From the Diabetes and Cardiovascular Research Center (G.J., J.R.S.) and Department of Medical Pharmacology and Physiology (M.A.H., J.R.S.), University of Missouri School of Medicine, Columbia; Dalton Cardiovascular Research Center, University of Missouri, Columbia (M.A.H., J.R.S.); and Research Service, Truman Memorial Veterans Hospital, Columbia, MO (G.J., J.R.S.).
Circ Res. 2018 Feb 16;122(4):624-638. doi: 10.1161/CIRCRESAHA.117.311586.
Heart failure and related morbidity and mortality are increasing at an alarming rate, in large part, because of increases in aging, obesity, and diabetes mellitus. The clinical outcomes associated with heart failure are considerably worse for patients with diabetes mellitus than for those without diabetes mellitus. In people with diabetes mellitus, the presence of myocardial dysfunction in the absence of overt clinical coronary artery disease, valvular disease, and other conventional cardiovascular risk factors, such as hypertension and dyslipidemia, has led to the descriptive terminology, diabetic cardiomyopathy. The prevalence of diabetic cardiomyopathy is increasing in parallel with the increase in diabetes mellitus. Diabetic cardiomyopathy is initially characterized by myocardial fibrosis, dysfunctional remodeling, and associated diastolic dysfunction, later by systolic dysfunction, and eventually by clinical heart failure. Impaired cardiac insulin metabolic signaling, mitochondrial dysfunction, increases in oxidative stress, reduced nitric oxide bioavailability, elevations in advanced glycation end products and collagen-based cardiomyocyte and extracellular matrix stiffness, impaired mitochondrial and cardiomyocyte calcium handling, inflammation, renin-angiotensin-aldosterone system activation, cardiac autonomic neuropathy, endoplasmic reticulum stress, microvascular dysfunction, and a myriad of cardiac metabolic abnormalities have all been implicated in the development and progression of diabetic cardiomyopathy. Molecular mechanisms linked to the underlying pathophysiological changes include abnormalities in AMP-activated protein kinase, peroxisome proliferator-activated receptors, O-linked N-acetylglucosamine, protein kinase C, microRNA, and exosome pathways. The aim of this review is to provide a contemporary view of these instigators of diabetic cardiomyopathy, as well as mechanistically based strategies for the prevention and treatment of diabetic cardiomyopathy.

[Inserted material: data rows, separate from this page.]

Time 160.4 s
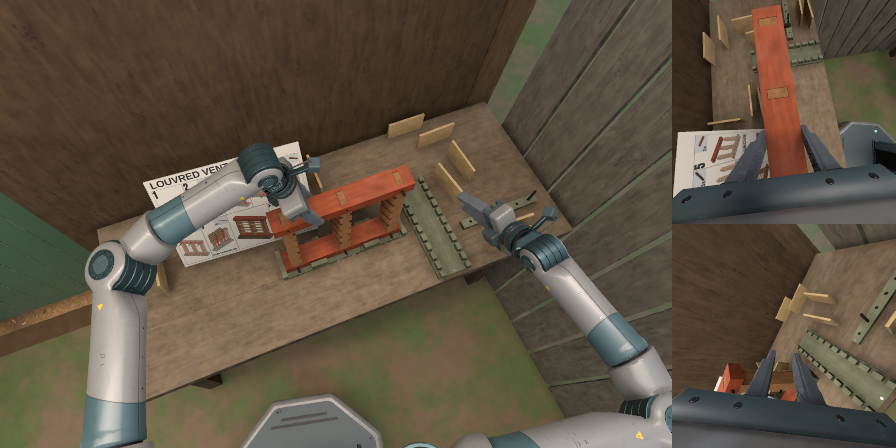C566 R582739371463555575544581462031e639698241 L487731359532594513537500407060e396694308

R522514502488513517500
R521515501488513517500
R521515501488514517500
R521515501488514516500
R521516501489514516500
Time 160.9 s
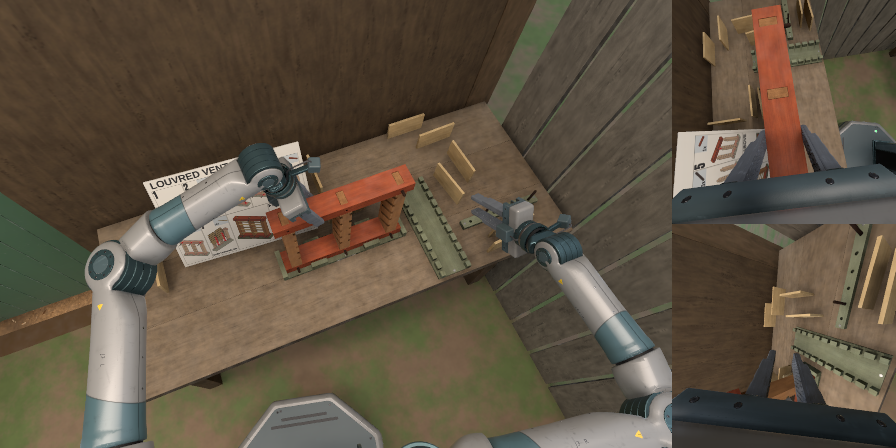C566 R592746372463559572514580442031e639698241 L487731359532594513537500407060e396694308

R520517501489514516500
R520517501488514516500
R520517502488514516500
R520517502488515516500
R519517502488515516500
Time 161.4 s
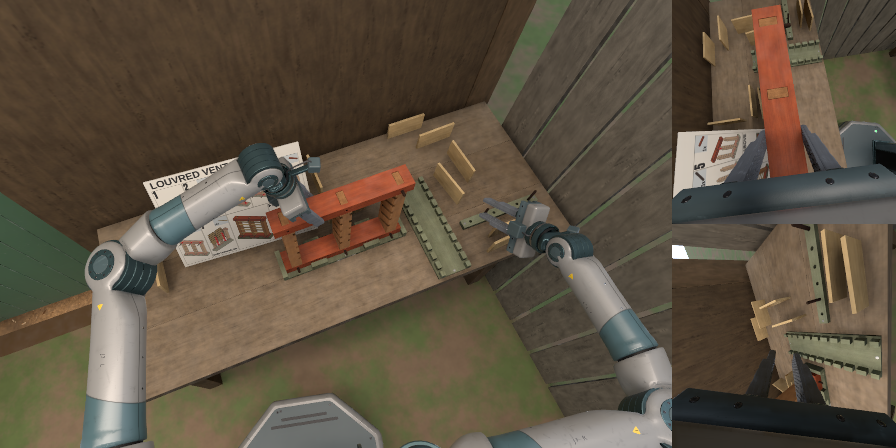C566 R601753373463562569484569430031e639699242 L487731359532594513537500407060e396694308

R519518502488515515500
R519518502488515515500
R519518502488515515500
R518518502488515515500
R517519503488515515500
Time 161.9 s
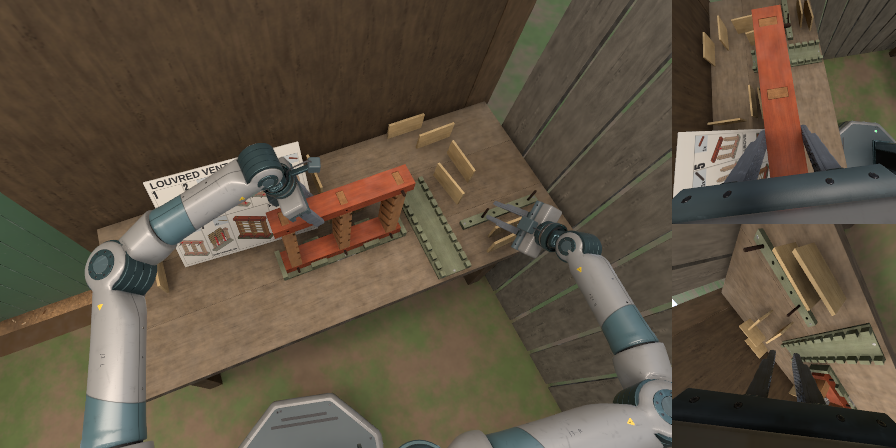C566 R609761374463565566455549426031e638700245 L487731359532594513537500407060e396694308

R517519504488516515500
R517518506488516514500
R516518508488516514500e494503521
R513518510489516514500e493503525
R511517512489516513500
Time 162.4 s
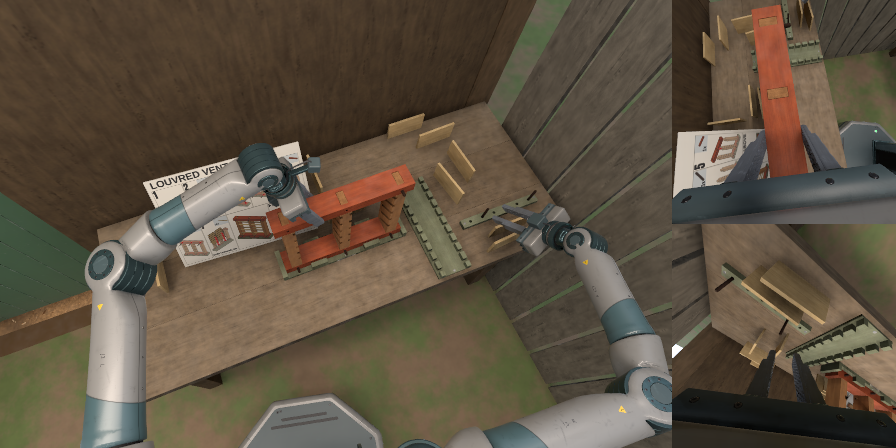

心力衰竭及其相关发病率和死亡率正以惊人的速度增长,在很大程度上是由于人口老龄化、肥胖和糖尿病的增加。与没有糖尿病的患者相比,患有糖尿病的心力衰竭患者的临床结局要差得多。在患有糖尿病的人群中,即使没有明显的临床冠状动脉疾病、瓣膜疾病和其他传统心血管危险因素(如高血压和血脂异常),心肌功能障碍的存在也导致了一个描述性术语,即糖尿病性心肌病。随着糖尿病发病率的增加,糖尿病性心肌病的患病率也在增加。糖尿病性心肌病最初的特征是心肌纤维化、功能失调的重塑和相关的舒张功能障碍,随后是收缩功能障碍,最终发展为临床心力衰竭。心脏胰岛素代谢信号转导受损、线粒体功能障碍、氧化应激增加、一氧化氮生物利用度降低、晚期糖基化终产物和基于胶原蛋白的心肌细胞和细胞外基质硬度增加、线粒体和心肌细胞钙处理受损、炎症、肾素-血管紧张素-醛固酮系统激活、心脏自主神经病变、内质网应激、微血管功能障碍以及无数心脏代谢异常都与糖尿病性心肌病的发生和发展有关。与潜在病理生理变化相关的分子机制包括 AMP 激活的蛋白激酶、过氧化物酶体增殖物激活受体、O-连接的 N-乙酰葡萄糖胺、蛋白激酶 C、microRNA 和外泌体途径的异常。本文综述的目的是提供对这些糖尿病性心肌病诱发因素的现代观点,以及基于机制的预防和治疗糖尿病性心肌病的策略。